Офицер изумленно взглянул и смущенно произнес: «Никогда не поверил бы!», а потом позвал к себе слуг, двух коренастых малороссов, и велел им подать себе на стол закуску и самовар. Те быстро исполнили его приказания. Офицер сел за стол и с открытым лицом обратился к Брыкову.

– Не откажись, милый человек, разделить со мною хлеб-соль! – сказал он, – хоть ты и дворовый, но сдается мне, что что-то не так это! Ну, да мне все равно, – быстро произнес он, заметя смущение Брыкова, – я только ради компании! Милости просим!

Семену Павловичу нельзя было отказаться, и он сел с офицером. Что-то знакомое показалось ему в чертах последнего, но он не мог припомнить, где и когда видел его.

Офицер радушно угостил его, и вскоре между ними завязалась непринужденная беседа. Брыков боялся говорить о себе и больше говорил о Ермолине, как о своем господине, и о драгунском полке, а офицер рассказывал ему, как был в Киеве, видел родной дом, ездил по своим имениям. Брыков чувствовал, что этот офицер представлял собою какое-то влиятельное лицо.

– Тройка заложена! – доложил смотритель спустя добрых три часа.

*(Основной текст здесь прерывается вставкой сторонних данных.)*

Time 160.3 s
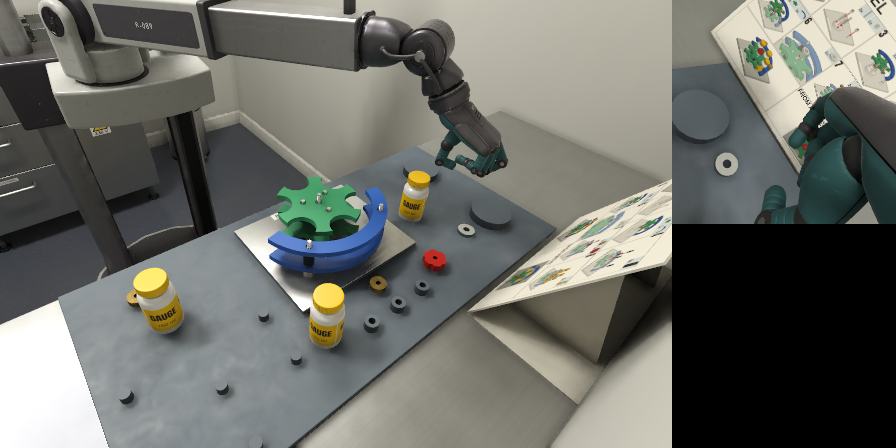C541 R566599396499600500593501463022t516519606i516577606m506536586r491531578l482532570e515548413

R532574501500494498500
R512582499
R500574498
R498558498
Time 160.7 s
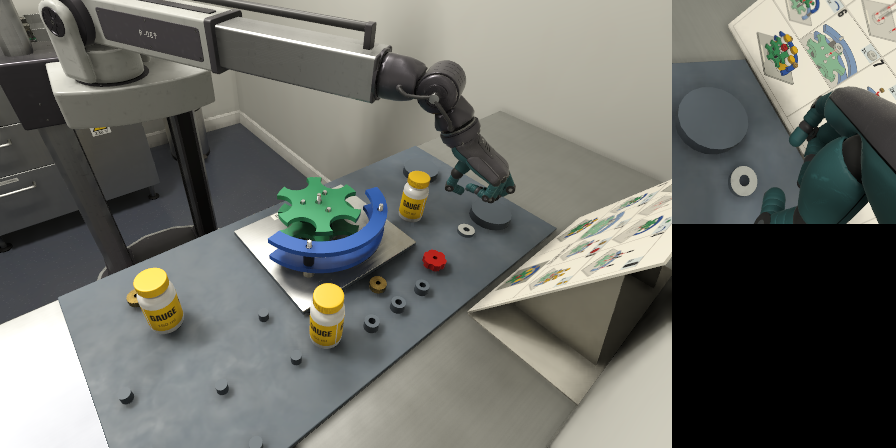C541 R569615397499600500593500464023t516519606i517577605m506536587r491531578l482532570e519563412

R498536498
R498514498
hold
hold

Офицер встал, протянул Брыкову руку и смеясь сказал:

– Теперь меня не обманете! Вы – барин, а не дворовый! Ну, да мне ваших тайн не надо!..

Брыков смутился и что-то невнятно пробормотал.

– Ну, ну, – ответил офицер, – всего доброго! В Петербурге, может быть, свидимся! – и, кивнув Брыкову, он вышел из горницы.

– Кто это? – спросил Семен Павлович, когда тройка отъехала.

Смотритель, пожав плечами, ответил:

– Офицер! Полковник Грузинов.

– Грузинов! – воскликнул Брыков и с досадой хлопнул себя по лбу.

Грузинов! Этот фаворит императора, который неразлучен с ним, который спит в одной спальне с ним! И как он не узнал раньше его имени. Был такой случай, и он упустил его!

– Ах, Сидор, Сидор, – сказал он, когда они поехали дальше, – ты шепнул бы мне только!

– А я почем знал-то? Офицер, офицер и есть. Мало ли их я перевидал! А тужить вам, сударь, нечего. Приедете в Питер, и к нему!

– Ну, там он совсем иным будет, чем в дороге.

От станции Валдай уже начал чувствоваться Петербург. Смотрители станций все были до крайности нервно напряжены. Из Петербурга то и дело встречались быстро несшиеся фельдъегерские тройки. Лошади все в пене распластывались от бега; легкий тарантас метался из стороны в сторону и в нем полуприподнявшись находился лихой фельдъегерь, который должен был так мчаться с каким-нибудь царским приказом, может, неделю, другую и немедля вернуться назад. Случалось по дороге встречать и крытые повозки с солдатами на облучке. Брыков бледнел, видя их. Он знал, что везут обреченных на ссылку, обреченных иногда за пустое слово, за неловкий шаг.

«Вдруг и меня так?» – мелькало у него в уме, и он дрожал от страха.

– Колпино! А там Петербург! – сказал однажды Сидор. – Ну, помоги Господи! – и он широко перекрестился.

Семен Павлович невольно последовал его примеру.

Последний перегон. Три станции – и он будет в столице хлопотать о своей участи. Кони мчались, а он лежал откинувшись в коляске и шептал про себя молитвы. Петербург был уже в десяти верстах.